De l'eau propre en 1842, la salubrité des aliments en 1906, une interdiction de la peinture à base de plomb en 1971. Ces réformes radicales de la santé publique ont transformé non seulement notre environnement, mais aussi les attentes quant à ce que les gouvernements peuvent faire.

Il est maintenant temps de faire de même pour la qualité de l’air intérieur, selon un groupe de 39 scientifiques. Dans une sorte de manifeste publié jeudi dans la revue Science, les chercheurs ont appelé à un «changement de paradigme» dans la façon dont les citoyens et les représentants du gouvernement pensent de la qualité de l'air que nous respirons à l'intérieur.

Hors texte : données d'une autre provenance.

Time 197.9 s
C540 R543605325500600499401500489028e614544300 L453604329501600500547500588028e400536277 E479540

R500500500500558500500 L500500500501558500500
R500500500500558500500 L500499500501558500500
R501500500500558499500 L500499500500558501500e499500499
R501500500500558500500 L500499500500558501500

La pandémie de Covid exige des changements de la qualité de l'air sur le lieu de travail, selon les chercheurs

Le moment de l'appel à l'action des scientifiques coïncide avec la réouverture à grande échelle du pays alors que les cas de coronavirus diminuent fortement: les Américains sont confrontés avec anxiété à un retour dans les bureaux, les écoles, les restaurants et les théâtres - exactement le type d'espaces intérieurs bondés dans lesquels se trouve le coronavirus. pensé pour prospérer.

Il ne fait plus aucun doute maintenant que le coronavirus peut s'attarder dans l'air à l'intérieur, flottant bien au-delà des six pieds de distance recommandés, ont déclaré les experts. Les recherches qui s'accumulent obligent les décideurs et les ingénieurs du bâtiment à fournir de l'air pur dans les bâtiments publics et à minimiser le risque d'infections respiratoires, ont-ils déclaré.

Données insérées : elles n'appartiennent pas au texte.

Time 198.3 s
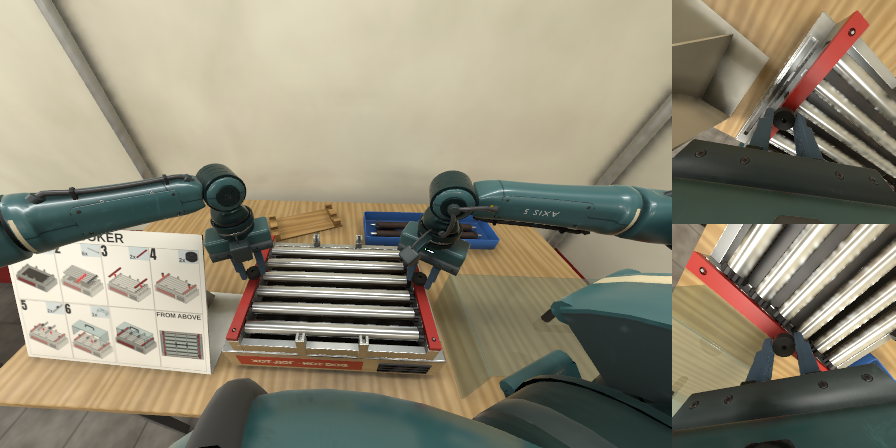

«Nous nous attendons à ce que l’eau des robinets soit propre», a déclaré Lidia Morawska, chef du groupe et physicienne des aérosols à l’Université de technologie du Queensland en Australie. «Nous nous attendons à avoir des aliments propres et sains lorsque nous les achetons au supermarché. De la même manière, nous devons nous attendre à de l'air pur dans nos bâtiments et dans tous les espaces partagés. »

Répondre aux recommandations du groupe exigerait de nouvelles normes de qualité de l’air sur le lieu de travail, mais les scientifiques ont soutenu que les remèdes ne devaient pas être onéreux. La qualité de l'air dans les bâtiments peut être améliorée avec quelques solutions simples, ont-ils déclaré : ajouter des filtres aux systèmes de ventilation existants, utiliser des purificateurs d'air portables et des lumières ultraviolettes - ou même simplement ouvrir les fenêtres lorsque cela est possible.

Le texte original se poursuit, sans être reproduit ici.